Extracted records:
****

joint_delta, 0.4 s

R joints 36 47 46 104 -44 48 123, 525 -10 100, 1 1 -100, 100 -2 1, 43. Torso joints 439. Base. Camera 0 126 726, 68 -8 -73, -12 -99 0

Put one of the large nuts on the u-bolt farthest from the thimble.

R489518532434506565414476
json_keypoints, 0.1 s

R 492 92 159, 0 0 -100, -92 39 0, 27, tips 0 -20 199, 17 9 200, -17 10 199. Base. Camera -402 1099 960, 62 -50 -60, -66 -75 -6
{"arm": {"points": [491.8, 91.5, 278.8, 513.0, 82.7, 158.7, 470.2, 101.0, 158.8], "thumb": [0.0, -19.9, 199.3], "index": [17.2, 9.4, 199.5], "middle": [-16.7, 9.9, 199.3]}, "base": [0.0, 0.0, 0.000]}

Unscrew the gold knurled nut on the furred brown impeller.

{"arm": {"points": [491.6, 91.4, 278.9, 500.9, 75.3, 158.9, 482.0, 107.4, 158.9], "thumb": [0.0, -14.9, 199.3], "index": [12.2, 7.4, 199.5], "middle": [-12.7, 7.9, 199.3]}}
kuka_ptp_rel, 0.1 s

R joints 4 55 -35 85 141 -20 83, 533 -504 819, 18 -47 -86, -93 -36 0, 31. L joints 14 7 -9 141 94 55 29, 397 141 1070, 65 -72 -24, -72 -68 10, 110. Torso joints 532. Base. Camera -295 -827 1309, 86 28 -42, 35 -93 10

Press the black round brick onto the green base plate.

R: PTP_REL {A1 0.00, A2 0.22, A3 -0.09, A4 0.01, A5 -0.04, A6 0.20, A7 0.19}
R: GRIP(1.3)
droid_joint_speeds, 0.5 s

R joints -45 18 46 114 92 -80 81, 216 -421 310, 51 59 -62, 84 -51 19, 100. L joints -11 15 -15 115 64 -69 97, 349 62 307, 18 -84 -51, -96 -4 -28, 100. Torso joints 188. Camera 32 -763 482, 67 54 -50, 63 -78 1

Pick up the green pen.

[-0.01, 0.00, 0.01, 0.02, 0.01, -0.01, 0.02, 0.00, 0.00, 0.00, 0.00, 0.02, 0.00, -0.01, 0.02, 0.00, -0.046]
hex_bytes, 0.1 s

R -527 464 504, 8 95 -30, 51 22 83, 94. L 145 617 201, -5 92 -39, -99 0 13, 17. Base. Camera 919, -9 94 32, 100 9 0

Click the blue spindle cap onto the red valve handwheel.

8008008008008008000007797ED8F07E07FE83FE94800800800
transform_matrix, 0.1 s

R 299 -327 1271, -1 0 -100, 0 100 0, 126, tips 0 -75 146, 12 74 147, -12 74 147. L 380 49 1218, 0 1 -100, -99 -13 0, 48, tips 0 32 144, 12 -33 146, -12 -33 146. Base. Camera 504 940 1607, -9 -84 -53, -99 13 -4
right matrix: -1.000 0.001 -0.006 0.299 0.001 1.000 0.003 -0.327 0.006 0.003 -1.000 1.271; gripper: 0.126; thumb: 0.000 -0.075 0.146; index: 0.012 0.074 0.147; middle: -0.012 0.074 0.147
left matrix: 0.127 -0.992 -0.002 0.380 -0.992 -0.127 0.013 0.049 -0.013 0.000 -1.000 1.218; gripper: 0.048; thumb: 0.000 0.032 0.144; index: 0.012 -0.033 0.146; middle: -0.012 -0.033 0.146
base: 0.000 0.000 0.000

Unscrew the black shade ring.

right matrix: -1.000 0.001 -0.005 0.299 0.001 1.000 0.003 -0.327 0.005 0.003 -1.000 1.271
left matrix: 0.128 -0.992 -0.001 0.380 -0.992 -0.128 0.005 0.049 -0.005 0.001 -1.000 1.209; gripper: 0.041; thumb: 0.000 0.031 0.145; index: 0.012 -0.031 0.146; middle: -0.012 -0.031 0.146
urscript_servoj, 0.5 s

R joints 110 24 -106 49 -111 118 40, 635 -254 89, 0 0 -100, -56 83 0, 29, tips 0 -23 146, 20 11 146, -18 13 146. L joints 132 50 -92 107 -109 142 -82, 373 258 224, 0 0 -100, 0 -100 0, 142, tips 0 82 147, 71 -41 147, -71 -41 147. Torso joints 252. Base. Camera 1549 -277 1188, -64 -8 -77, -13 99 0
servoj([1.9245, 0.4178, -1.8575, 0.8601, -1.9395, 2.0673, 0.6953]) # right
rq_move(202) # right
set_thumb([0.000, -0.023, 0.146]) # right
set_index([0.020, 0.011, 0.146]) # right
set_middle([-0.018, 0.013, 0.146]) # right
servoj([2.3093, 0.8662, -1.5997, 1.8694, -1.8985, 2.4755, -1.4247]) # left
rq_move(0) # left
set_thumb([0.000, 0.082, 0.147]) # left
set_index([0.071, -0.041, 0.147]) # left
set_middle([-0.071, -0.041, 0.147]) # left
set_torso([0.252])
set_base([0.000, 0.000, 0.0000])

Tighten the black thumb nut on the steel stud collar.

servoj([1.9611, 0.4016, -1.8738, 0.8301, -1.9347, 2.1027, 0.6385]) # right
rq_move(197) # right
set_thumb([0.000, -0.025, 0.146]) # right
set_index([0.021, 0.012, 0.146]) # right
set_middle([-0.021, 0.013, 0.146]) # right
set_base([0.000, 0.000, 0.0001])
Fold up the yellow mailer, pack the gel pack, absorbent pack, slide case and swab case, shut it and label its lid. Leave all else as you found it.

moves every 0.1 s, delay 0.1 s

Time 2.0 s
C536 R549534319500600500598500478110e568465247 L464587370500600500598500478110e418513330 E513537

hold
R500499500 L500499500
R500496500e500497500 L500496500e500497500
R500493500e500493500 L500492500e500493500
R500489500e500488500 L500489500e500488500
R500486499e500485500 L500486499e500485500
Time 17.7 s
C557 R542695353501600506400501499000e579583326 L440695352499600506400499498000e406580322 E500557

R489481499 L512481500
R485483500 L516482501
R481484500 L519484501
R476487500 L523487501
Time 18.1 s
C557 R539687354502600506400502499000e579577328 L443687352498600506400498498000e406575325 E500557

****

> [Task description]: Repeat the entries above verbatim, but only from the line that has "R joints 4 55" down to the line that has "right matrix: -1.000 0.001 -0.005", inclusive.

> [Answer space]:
R joints 4 55 -35 85 141 -20 83, 533 -504 819, 18 -47 -86, -93 -36 0, 31. L joints 14 7 -9 141 94 55 29, 397 141 1070, 65 -72 -24, -72 -68 10, 110. Torso joints 532. Base. Camera -295 -827 1309, 86 28 -42, 35 -93 10

Press the black round brick onto the green base plate.

R: PTP_REL {A1 0.00, A2 0.22, A3 -0.09, A4 0.01, A5 -0.04, A6 0.20, A7 0.19}
R: GRIP(1.3)
droid_joint_speeds, 0.5 s

R joints -45 18 46 114 92 -80 81, 216 -421 310, 51 59 -62, 84 -51 19, 100. L joints -11 15 -15 115 64 -69 97, 349 62 307, 18 -84 -51, -96 -4 -28, 100. Torso joints 188. Camera 32 -763 482, 67 54 -50, 63 -78 1

Pick up the green pen.

[-0.01, 0.00, 0.01, 0.02, 0.01, -0.01, 0.02, 0.00, 0.00, 0.00, 0.00, 0.02, 0.00, -0.01, 0.02, 0.00, -0.046]
hex_bytes, 0.1 s

R -527 464 504, 8 95 -30, 51 22 83, 94. L 145 617 201, -5 92 -39, -99 0 13, 17. Base. Camera 919, -9 94 32, 100 9 0

Click the blue spindle cap onto the red valve handwheel.

8008008008008008000007797ED8F07E07FE83FE94800800800
transform_matrix, 0.1 s

R 299 -327 1271, -1 0 -100, 0 100 0, 126, tips 0 -75 146, 12 74 147, -12 74 147. L 380 49 1218, 0 1 -100, -99 -13 0, 48, tips 0 32 144, 12 -33 146, -12 -33 146. Base. Camera 504 940 1607, -9 -84 -53, -99 13 -4
right matrix: -1.000 0.001 -0.006 0.299 0.001 1.000 0.003 -0.327 0.006 0.003 -1.000 1.271; gripper: 0.126; thumb: 0.000 -0.075 0.146; index: 0.012 0.074 0.147; middle: -0.012 0.074 0.147
left matrix: 0.127 -0.992 -0.002 0.380 -0.992 -0.127 0.013 0.049 -0.013 0.000 -1.000 1.218; gripper: 0.048; thumb: 0.000 0.032 0.144; index: 0.012 -0.033 0.146; middle: -0.012 -0.033 0.146
base: 0.000 0.000 0.000

Unscrew the black shade ring.

right matrix: -1.000 0.001 -0.005 0.299 0.001 1.000 0.003 -0.327 0.005 0.003 -1.000 1.271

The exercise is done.